Ernst August Albert Paul Otto Rupprecht Oskar Berthold Friedrich-Ferdinand Christian-Ludwig, Prinz von Hannover, Herzog zu Braunschweig und Lüneburg, Königlicher Prinz von Großbritannien und Irland – so der amtliche Name (nicht Titel) in Deutschland – und seine Familie sind eng verbunden mit dem oberösterreichischen Salzkammergut: Als Preußen 1866 das Königreich Hannover annektierte, fanden die Welfen Exil im bis dahin verbündeten Österreich, wo man bei Gmunden das neogotische Schloss Cumberland als Residenz errichten ließ. Dieses gehört inzwischen der Republik Österreich, doch die „Königinvilla“ in der Bezirkshauptstadt sowie das Jagdschloss „Hubertihaus“ im Almtal stehen nebst beträchtlichem Forstbesitz immer noch im Familieneigentum. Auf letzteres hatte sich Ernst August Hannover – so muss er wohl im republikanischen Österreich korrekt heißen – zurückgezogen, zumal er gesundheitliche Probleme hat. Allerdings war es bereits in den vergangenen Wochen zu zwei Polizeieinsätzen gekommen, in deren Verlauf er die Beamten mit einem Messerschleifer sowie einem Baseballschläger angegriffen haben soll, weswegen er vorübergehend in die psychiatrische Abteilung des Krankenhauses Vöcklabruck eingewiesen worden war. Nun, am 7. September 2020, erfolgte die Festnahme auf richterlichen Beschluss, nachdem er seine Bediensteten bedroht haben und mit einem Verkehrsschild bewaffnet vandalistisch aktiv geworden sein soll. Die Staatsanwaltschaft Wels ermittelt gegen Herrn Hannover wegen Nötigung, gefährlicher Drohung und Sachbeschädigung.

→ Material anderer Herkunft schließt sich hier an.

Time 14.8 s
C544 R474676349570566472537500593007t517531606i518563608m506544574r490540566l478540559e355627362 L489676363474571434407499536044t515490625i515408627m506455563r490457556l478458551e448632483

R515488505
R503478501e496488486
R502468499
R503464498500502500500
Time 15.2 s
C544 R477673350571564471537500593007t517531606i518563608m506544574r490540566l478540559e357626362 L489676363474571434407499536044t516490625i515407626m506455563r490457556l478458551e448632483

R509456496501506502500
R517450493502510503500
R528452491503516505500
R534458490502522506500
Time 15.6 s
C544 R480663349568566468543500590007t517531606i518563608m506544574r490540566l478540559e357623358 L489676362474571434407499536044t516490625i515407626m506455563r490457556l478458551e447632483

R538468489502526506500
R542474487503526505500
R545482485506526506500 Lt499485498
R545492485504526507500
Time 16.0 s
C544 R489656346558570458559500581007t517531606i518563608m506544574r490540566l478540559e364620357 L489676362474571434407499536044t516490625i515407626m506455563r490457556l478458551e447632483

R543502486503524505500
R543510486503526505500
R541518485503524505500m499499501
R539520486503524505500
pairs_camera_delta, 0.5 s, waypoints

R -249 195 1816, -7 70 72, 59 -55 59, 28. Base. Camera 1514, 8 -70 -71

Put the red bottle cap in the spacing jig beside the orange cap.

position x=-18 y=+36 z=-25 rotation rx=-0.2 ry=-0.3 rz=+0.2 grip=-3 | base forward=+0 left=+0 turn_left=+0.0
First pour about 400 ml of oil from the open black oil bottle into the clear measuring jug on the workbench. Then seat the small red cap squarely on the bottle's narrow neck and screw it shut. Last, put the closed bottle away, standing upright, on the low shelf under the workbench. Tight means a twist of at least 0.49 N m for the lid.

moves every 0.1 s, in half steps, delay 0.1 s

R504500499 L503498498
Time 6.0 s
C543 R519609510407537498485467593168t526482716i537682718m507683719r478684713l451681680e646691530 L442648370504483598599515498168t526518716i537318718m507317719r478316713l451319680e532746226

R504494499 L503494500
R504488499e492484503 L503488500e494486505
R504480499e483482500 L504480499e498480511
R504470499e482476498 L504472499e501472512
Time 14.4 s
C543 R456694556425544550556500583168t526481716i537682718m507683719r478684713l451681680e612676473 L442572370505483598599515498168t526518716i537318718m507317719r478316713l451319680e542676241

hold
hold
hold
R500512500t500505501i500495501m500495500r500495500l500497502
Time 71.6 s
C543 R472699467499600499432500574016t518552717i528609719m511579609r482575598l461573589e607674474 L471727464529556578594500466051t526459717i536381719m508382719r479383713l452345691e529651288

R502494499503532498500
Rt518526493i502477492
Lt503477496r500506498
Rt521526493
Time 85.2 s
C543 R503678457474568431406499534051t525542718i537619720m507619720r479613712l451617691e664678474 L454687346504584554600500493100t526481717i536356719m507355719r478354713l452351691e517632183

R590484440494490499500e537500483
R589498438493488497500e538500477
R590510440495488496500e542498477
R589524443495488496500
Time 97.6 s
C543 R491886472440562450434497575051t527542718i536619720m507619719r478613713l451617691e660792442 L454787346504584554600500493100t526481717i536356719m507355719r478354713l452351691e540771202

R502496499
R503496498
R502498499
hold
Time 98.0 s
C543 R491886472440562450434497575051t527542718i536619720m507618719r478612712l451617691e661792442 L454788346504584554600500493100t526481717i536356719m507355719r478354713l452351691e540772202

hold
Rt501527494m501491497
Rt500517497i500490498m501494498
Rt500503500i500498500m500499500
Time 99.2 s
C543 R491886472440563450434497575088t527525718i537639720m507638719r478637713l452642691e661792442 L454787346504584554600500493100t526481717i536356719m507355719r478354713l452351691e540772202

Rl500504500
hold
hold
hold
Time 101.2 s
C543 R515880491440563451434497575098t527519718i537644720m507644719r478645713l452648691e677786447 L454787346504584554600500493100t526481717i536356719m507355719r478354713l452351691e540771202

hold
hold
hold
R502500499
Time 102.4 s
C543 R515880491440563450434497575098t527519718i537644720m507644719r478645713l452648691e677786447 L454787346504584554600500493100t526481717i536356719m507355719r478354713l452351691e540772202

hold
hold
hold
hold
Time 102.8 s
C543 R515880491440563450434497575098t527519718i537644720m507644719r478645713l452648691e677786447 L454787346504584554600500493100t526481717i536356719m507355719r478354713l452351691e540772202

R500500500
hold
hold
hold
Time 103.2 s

Problemprinz braucht Hilfe

Die ganze Angelegenheit ist natürlich ein gefundenes Fressen für die deutsche Boulevardpresse, mit der der Welfenprinz ohnedies schon lange im Clinch liegt (er analysierte die „Bild“ einmal wenig graziös, aber vertretbar als „Scheißzeitung“, bei der „Arschlöcher“ arbeiten). Unterm Strich liegt doch einige Tragik im Niedergang des einst stolzen Hauses, den der, gelinde gesagt rüpelige, Ernst August offenbar zu Ende bringen will. Es scheint einfach so, als wäre der Prinz ohne Herrschaft ein wenig überfordert mit seiner Rolle in Demokratie, Republik und Promi-Society – mit dem NS-Faschismus war es einfacher, wie sein Vater als Arisierer und Zwangsarbeitsprofiteur bewies, mit der Monarchie sowieso. Hinzu kommt womöglich auch noch die Tatsache, dass der europäische „Hochadel“ mit seiner inzestuösen Vergangenheit nicht all seinen Angehörigen unbedingt den vielversprechendsten Genpool zuweist. Die „adelige Abstammung“, die der Aristokratie über Jahrtausende die gottgewollte Herrschaft über das gemeine Volk legitimieren sollte (und mancherorts immer noch soll), erwies sich als kontraproduktiv. So degeneriert wie eine ganze Reihe von Monarchen und leider-nicht-mehr-Monarchen erschienen und erscheinen, könnte der Pöbel niemals sein – auch eine Art von „natürlicher Auslese“. Was nun den bedauernswerten Herrn Ernst August Hannover – übrigens auch ein Urenkel des letzten deutschen Kaisers Wilhelm II. – betrifft, so ist einerseits wichtig, die Menschen vor seinen Über- und Angriffen zu schützen. Andererseits wollen wir aber auch untertänigst hoffen, dass er nun endlich die professionelle Hilfe bekommt, die er dringend benötigt. Denn die demokratische Republik hat sich um alle Bürger zu kümmern, ungeachtet ihres Standes und Stammbaumes. Wir sind ja nicht so.